Can something as soft as rain dissolve something as strong as a rock? You can find out in this science experiment. 

Things you will need:

Three cup drinking glasses
Lemon juice
Vinegar
Water
3 pieces of chalk

1. Pour 1/2 glass lemon juice into glass 1. Pour 1/2 glass vinegar into glass 2, and pour 1/2 glass water into glass three

2. Put 1 piece of chalk into each of the glasses. Make sure part of the chalk is in the liquid.


3. Place the glasses where they won't be knocked over.

4. Check on the glasses over the next few days. What is happening?


The chalk dissolves in the vinegar and in the lemon juice. When humans release carbon dioxide in the air, it dissolves into raindrops and makes rain become naturally acidic. Over time, rainfall which can dissolve and erode rocks. The chalk you used in the experiment is made of the rock limestone or calcium carbonate. When acids react with limestone, they eat away at the rock and start to break it apart. Lemon juice and vinegar are acids. They are much stronger than acid rain, so erosion happens more quickly. You can see how acid rain can affect rocks over hundreds and thousands of years.

Melting point experiment

Rock is solid, water is liquid, and air is gas - but they do not have to be. Every substance in the world is a solid, liquid, or a gas, yet, given the right conditions, each can change into any of these "states of matter": solid, liquid, or gas. Even rock melts to liquid lava in the heat of a volcano; water freezes solid on very cold nights. It all has to do with the tiny particles - atoms and molecule - that make up every substance. In a slid, the particles are tightly knit together, like the bricks in a wall. So solids are fairly rigid and tend to keep their shape. You can pick up many solids but not water. When the solid gets hot, however, the bonds between the particles begin to break up and solid the melts to a liquid.

Besides heat, pressure can also melt solid, as this simple experiment shows. Hang a weighted wire over an ice cube. The wire cuts slowly through the cube as the pressure melt the ice.


Melting Point Experiment

Measure the melting point of different substances - the temperature at which a solid turns to a liquid. (Adult supervision is advised)

Things you will need:

Heater
Thermometer
Test tube
Heatproof jug or pan
Test solid (butter, chocolate, Jello, wax, etc)

How to do it:

Hold a test tube containing a small quantity of the test solid. Heat the water slowly in the jug or pan. Keep shaking the tube gently. As soon as the solid begins to melt remove the tube from the water and check the temperature. Repeat the experiment twice for each solid. Beware the test tube can get quite hot. If you can, hold it with a cloth or barbecue tongs.


The bouncing egg experiment


Things you will need:

Eggs
Water
Vinegar
Flashlight
A bowl

1. Put 1 whole raw egg in a glass of water

2. Put 1 whole raw egg in a glass of vinegar

3. The eggs are the same, aren't they? Now, leave them for a few hours.

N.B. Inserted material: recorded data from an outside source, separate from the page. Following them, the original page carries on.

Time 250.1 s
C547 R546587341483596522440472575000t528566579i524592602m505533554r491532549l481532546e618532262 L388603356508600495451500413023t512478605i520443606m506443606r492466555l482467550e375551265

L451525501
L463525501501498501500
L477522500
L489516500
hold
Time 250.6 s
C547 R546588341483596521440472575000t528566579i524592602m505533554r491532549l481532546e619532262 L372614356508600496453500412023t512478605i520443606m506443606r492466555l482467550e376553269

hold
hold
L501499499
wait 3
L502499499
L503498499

4. Look at both eggs. Do they still look the same? The egg in the water is the same, but the egg in the vinegar has changed. The shell has begun to fizz. The acid in the vinegar dissolves the calcium carbonate that is in the shell.

5. Look carefully. Does the egg in vinegar still have its shell? Touch it. It no feels and looks like a rubber ball, doesn't it?

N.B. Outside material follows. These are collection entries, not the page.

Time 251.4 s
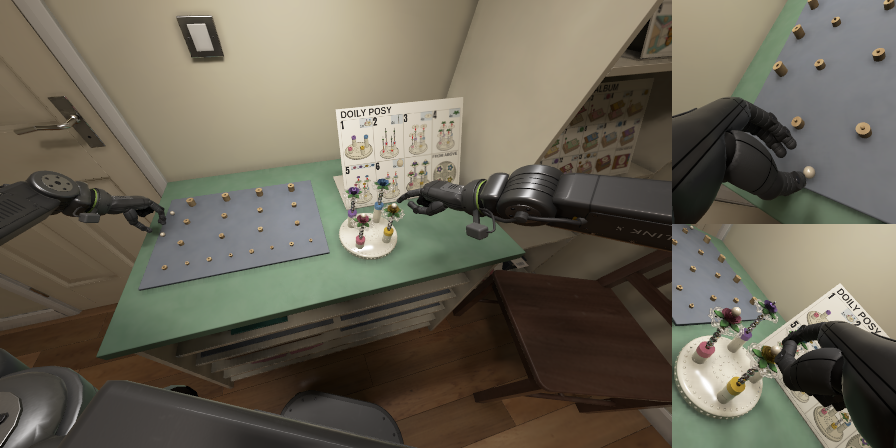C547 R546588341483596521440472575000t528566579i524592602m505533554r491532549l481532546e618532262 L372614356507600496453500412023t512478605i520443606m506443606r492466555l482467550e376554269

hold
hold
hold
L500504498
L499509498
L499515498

6. Leave both eggs alone for 7 days. After that time, take the egg in the vinegar to a dark room and shine a flashlight at it. What do you see? The light bounces off the egg, doesn't it?

7. Take the egg out of the glass of vinegar. Hold the egg a little bit over a bowl.

8. Let the egg drop. Do you think it will splatter? Try it.

What happens:

Your egg bounces! Try it again getting a little higher each time. See how high you can make the egg bounce. What do you think will happen if you try to bounce the egg that was in the water? Hold it over the bowl and try.

Why:
  • A chemical change takes place in the egg when left in vinegar.
  • The vinegar, which is an acid, reacts with the calcium carbonate of the eggshell.
  • The change makes the shell go soft, then disappear. This is called "decalcification".
  • The egg in the glass of water does not chemically change.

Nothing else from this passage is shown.